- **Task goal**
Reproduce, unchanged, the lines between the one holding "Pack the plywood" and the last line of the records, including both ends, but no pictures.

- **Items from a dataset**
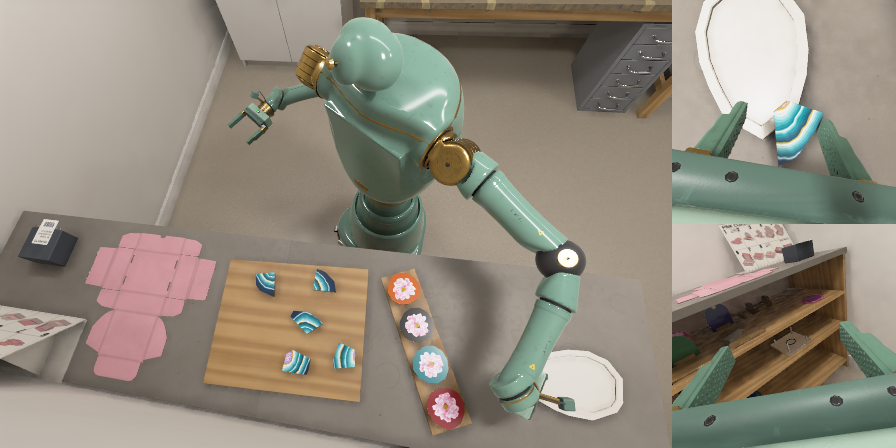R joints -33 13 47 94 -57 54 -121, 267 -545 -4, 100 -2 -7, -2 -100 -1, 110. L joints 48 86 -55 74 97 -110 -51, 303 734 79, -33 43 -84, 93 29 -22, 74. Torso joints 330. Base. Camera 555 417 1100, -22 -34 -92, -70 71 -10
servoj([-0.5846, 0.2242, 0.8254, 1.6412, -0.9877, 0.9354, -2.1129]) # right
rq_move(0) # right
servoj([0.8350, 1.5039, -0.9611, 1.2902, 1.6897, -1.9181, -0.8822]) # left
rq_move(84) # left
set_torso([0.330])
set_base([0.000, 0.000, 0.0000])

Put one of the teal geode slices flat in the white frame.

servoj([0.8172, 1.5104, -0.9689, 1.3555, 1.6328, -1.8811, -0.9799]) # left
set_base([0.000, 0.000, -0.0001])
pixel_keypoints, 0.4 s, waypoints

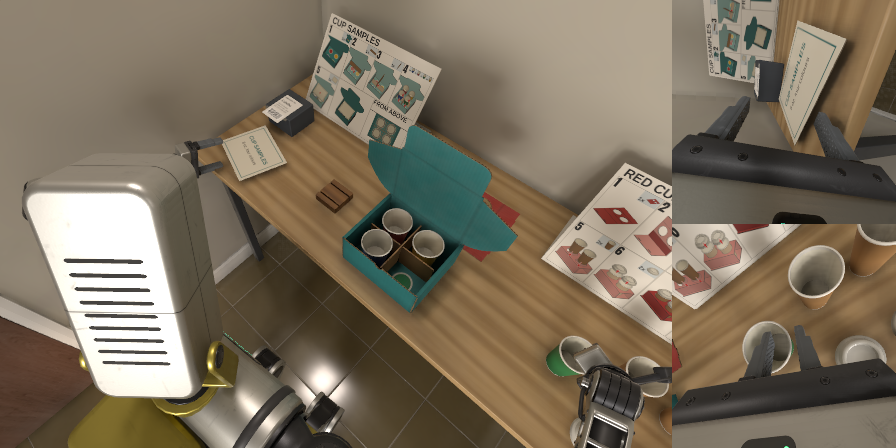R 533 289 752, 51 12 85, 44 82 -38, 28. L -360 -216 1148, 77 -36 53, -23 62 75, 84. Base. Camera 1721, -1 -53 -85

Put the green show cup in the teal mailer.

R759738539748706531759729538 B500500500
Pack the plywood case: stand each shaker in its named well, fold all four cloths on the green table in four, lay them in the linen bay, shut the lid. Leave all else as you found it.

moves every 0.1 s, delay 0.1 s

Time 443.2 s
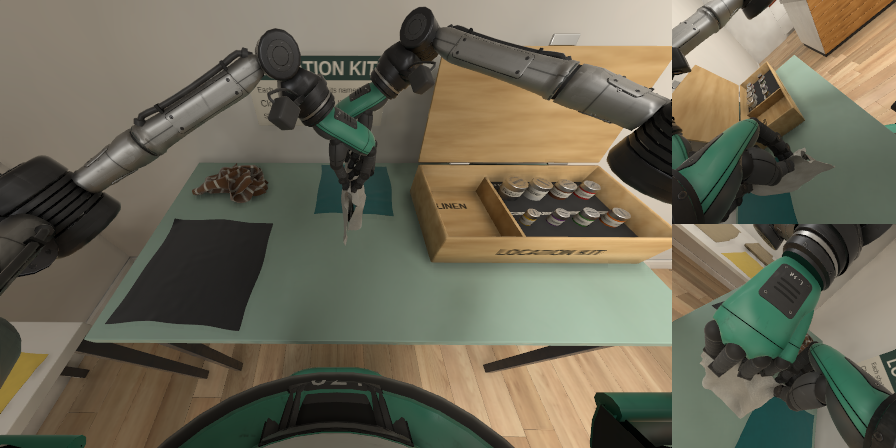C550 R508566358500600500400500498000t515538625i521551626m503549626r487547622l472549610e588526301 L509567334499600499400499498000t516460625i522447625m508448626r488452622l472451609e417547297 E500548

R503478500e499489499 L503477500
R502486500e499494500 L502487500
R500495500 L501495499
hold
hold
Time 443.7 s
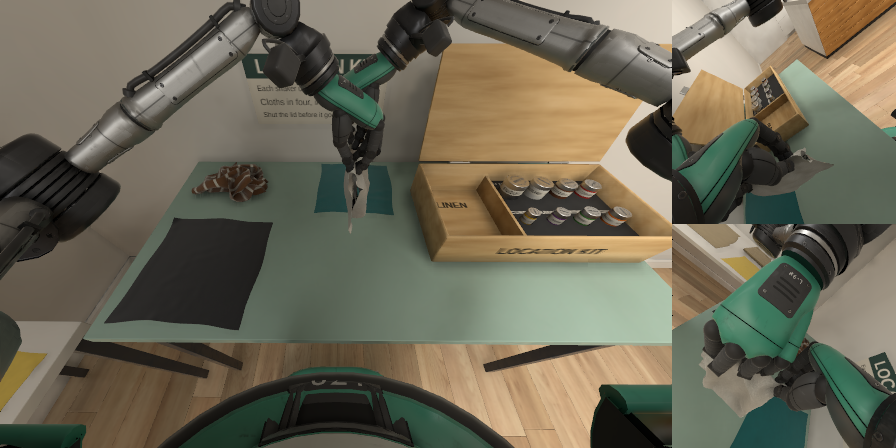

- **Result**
Pack the plywood case: stand each shaker in its named well, fold all four cloths on the green table in four, lay them in the linen bay, shut the lid. Leave all else as you found it.

moves every 0.1 s, delay 0.1 s

Time 443.2 s
C550 R508566358500600500400500498000t515538625i521551626m503549626r487547622l472549610e588526301 L509567334499600499400499498000t516460625i522447625m508448626r488452622l472451609e417547297 E500548

R503478500e499489499 L503477500
R502486500e499494500 L502487500
R500495500 L501495499
hold
hold
Time 443.7 s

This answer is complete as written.